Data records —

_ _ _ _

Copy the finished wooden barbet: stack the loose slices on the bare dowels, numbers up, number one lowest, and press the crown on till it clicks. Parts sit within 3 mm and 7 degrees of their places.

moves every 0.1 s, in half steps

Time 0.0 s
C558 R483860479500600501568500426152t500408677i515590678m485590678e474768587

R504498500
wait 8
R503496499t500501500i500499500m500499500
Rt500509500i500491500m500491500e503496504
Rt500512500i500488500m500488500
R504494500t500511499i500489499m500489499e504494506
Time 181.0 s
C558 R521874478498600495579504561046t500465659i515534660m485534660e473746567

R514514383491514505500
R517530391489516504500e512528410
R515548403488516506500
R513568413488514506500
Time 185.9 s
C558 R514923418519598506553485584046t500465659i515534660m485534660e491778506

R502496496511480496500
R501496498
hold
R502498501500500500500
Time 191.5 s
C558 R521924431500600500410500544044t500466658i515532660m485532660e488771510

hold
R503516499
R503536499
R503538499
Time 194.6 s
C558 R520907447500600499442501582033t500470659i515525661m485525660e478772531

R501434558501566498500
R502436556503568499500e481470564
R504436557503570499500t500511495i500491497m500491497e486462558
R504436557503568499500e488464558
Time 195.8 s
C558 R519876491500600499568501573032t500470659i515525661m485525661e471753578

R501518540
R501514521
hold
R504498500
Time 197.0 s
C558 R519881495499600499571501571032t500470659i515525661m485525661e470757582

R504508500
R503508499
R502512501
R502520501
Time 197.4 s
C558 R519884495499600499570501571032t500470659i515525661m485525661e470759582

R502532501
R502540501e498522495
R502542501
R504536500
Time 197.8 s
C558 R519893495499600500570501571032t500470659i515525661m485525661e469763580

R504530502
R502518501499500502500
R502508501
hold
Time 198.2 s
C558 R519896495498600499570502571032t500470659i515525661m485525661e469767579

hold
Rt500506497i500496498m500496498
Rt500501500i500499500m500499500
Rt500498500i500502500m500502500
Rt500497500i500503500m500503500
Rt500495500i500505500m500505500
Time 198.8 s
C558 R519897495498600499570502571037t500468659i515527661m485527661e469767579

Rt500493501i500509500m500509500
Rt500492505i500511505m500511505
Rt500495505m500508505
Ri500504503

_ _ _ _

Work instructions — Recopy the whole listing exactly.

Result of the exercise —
Copy the finished wooden barbet: stack the loose slices on the bare dowels, numbers up, number one lowest, and press the crown on till it clicks. Parts sit within 3 mm and 7 degrees of their places.

moves every 0.1 s, in half steps

Time 0.0 s
C558 R483860479500600501568500426152t500408677i515590678m485590678e474768587

R504498500
wait 8
R503496499t500501500i500499500m500499500
Rt500509500i500491500m500491500e503496504
Rt500512500i500488500m500488500
R504494500t500511499i500489499m500489499e504494506
Time 181.0 s
C558 R521874478498600495579504561046t500465659i515534660m485534660e473746567

R514514383491514505500
R517530391489516504500e512528410
R515548403488516506500
R513568413488514506500
Time 185.9 s
C558 R514923418519598506553485584046t500465659i515534660m485534660e491778506

R502496496511480496500
R501496498
hold
R502498501500500500500
Time 191.5 s
C558 R521924431500600500410500544044t500466658i515532660m485532660e488771510

hold
R503516499
R503536499
R503538499
Time 194.6 s
C558 R520907447500600499442501582033t500470659i515525661m485525660e478772531

R501434558501566498500
R502436556503568499500e481470564
R504436557503570499500t500511495i500491497m500491497e486462558
R504436557503568499500e488464558
Time 195.8 s
C558 R519876491500600499568501573032t500470659i515525661m485525661e471753578

R501518540
R501514521
hold
R504498500
Time 197.0 s
C558 R519881495499600499571501571032t500470659i515525661m485525661e470757582

R504508500
R503508499
R502512501
R502520501
Time 197.4 s
C558 R519884495499600499570501571032t500470659i515525661m485525661e470759582

R502532501
R502540501e498522495
R502542501
R504536500
Time 197.8 s
C558 R519893495499600500570501571032t500470659i515525661m485525661e469763580

R504530502
R502518501499500502500
R502508501
hold
Time 198.2 s
C558 R519896495498600499570502571032t500470659i515525661m485525661e469767579

hold
Rt500506497i500496498m500496498
Rt500501500i500499500m500499500
Rt500498500i500502500m500502500
Rt500497500i500503500m500503500
Rt500495500i500505500m500505500
Time 198.8 s
C558 R519897495498600499570502571037t500468659i515527661m485527661e469767579

Rt500493501i500509500m500509500
Rt500492505i500511505m500511505
Rt500495505m500508505
Ri500504503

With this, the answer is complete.